A Monfalcone scatta il piano antiterrorismo
MONFALCONE L’ultimo bagno di sangue nel cuore di Gulshan, uno tra i quartieri più protetti della capitale del Bangladesh, perpetrato da un nucleo di fanatici terroristi probabilmente legati allo Stato Islamico apre la riflessione sulla sicurezza in una città di 28.258 abitanti, dove la comunità musulmana conta oltre 2.500 persone, per la maggior parte giovani e uomini: Monfalcone.
Potrebbe, tra la nutrita compagine bengalese - che a fine 2015 annoverava 1.945 residenti - celarsi una mela marcia, in grado di compiere anche qui una strage di occidentali? «Se ragioniamo su un piano astrattamente statistico potrebbe darsi - replica il questore di Gorizia, Lorenzo Pillinini -. Ma cosa ci dice, invece, che la situazione è sotto controllo? Le verifiche continue compiute delle forze dell’ordine e, soprattutto, il dialogo con la stessa comunità bengalese. La condivisione è fondamentale, guai a isolare, emarginando le persone. Perché se tagli fuori, allora legittimi a fare di tutto e anche peggio».
La regia non può essere solo delle forze di polizia, nell’Isontino. In questo ragionamento si devono necessariamente inserire le istituzioni, e in primis i Comuni, oltre alle strutture sanitarie. «Per quanto invece ci compete - sottolinea il questore - la strategia nostra è mantenere tutti i canali di comunicazione con la comunità musulmana e la presenza rafforzata delle forze dell’ordine, in termini di ulteriori volanti, sul territorio. Cosa che ho avviato fin dal momento del mio insediamento. Abbiamo un nuovo Piano antiterrorismo provinciale, che per ovvi motivi è secretato, messo a punto in coordinamento con la Prefettura, che si applica anche e soprattutto a Monfalcone. Poiché non si tratta di un agglomerato urbano normale, come potrebbe essere, per capirci, Capriva».

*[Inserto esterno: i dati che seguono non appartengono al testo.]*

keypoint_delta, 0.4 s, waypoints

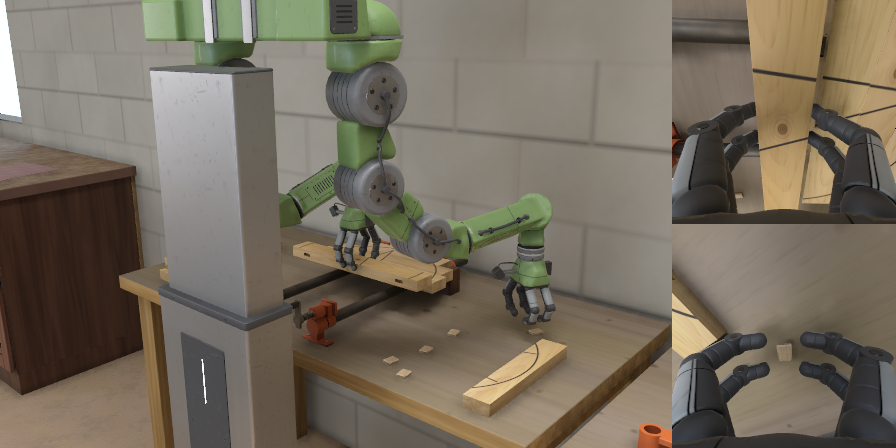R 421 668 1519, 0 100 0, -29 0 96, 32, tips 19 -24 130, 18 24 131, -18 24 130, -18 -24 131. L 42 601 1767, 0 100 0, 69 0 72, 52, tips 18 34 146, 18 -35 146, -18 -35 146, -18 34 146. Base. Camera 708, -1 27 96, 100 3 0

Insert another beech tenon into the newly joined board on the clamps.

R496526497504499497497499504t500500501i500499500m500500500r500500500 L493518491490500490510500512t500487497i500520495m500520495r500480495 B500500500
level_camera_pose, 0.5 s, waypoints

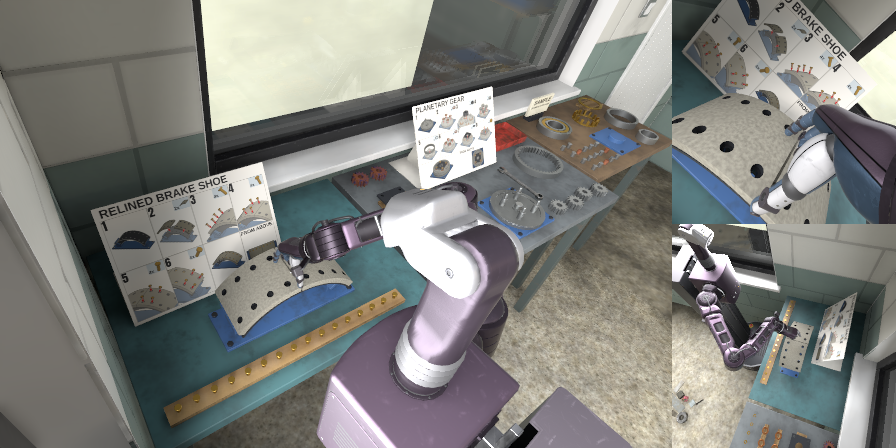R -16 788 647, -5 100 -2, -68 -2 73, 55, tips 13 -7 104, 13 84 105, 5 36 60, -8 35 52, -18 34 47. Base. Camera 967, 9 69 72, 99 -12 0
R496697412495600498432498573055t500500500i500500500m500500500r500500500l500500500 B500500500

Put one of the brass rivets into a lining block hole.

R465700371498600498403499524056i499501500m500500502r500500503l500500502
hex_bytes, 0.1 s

«È un comune - precisa - che per sua stessa identità va attenzionato: ci sono i cantierini, i flussi migratori, le dinamiche lavorative peculiari. Tutti aspetti da monitorare».
Pillinini è rimasto personalmente molto colpito dalla strage di sei giorni fa. Ha conosciuto Pietro Cesaratto, responsabile dell’ufficio import-export di Bernardi che, assieme al proprietario Riccardo Di Tommaso, aveva scelto Cristian Rossi, una delle vittime, per coordinare l’ufficio di collegamento a Dacca, con una decina di dipendenti.
«Mi raccontava che c’era un grande rispetto reciproco e che la comunità italiana era molto stimata e assolutamente gradita. Quest’azione, la volontà cioè di punire i connazionali, ha stupito moltissimo». «Ma - aggiunge subito - la cosa peggiore che si può commettere nel frangente è quella di fare di tutt’un erba un fascio. Pensare che tutti i bengalesi siano terroristi, mentre la comunità presente qui è molto ben inserita nel mondo del lavoro. Il rapporto c’è ed è buono, cerchiamo di mantenerlo». Il principale datore resta il cantiere navale, con le ditte esterne impiegate da Fincantieri. La religione seguita, quella islamica sunnita.
«I rapporti tra la comunità bengalese e la Digos sono di complementarità - spiega il questore Pillinini - gli interessi sono reciproci a far emergere gli elementi radicalizzati, che non riescono a integrarsi ai nostri valori e al nostro sistema. Il confronto dunque c’è ed è costante». Anche con personale dedicato. «E va esteso ad altre etnie - prosegue Pillini -, come quella marocchina, tunisina o macedone, di fede musulmana, che pure ha una fitta rappresentanza a Monfalcone». Città dove una persona su cinque è straniera.
Non si tratta, comunque, di favorire le delazioni, il parallelo è piuttosto con «il ruolo rivestito a suo tempo nelle fabbriche dai sindacati, che riuscirono a far venire a galla, denunciandoli, i soggetti legati alle Brigate Rosse».
«Trattandosi di persone residenti - conclude Pillinini - ogni sforzo possibile deve essere fatto per stabilire le regole del vivere civile, cioè le leggi italiane di uno Stato laico, che assicurano a tutti un’ordinata e coesa composizione sociale. Ribadisco: guai a uscire da questi tracciati, perché allora presto le moschee diventano scantinati in cui l’estremismo ha gioco facile».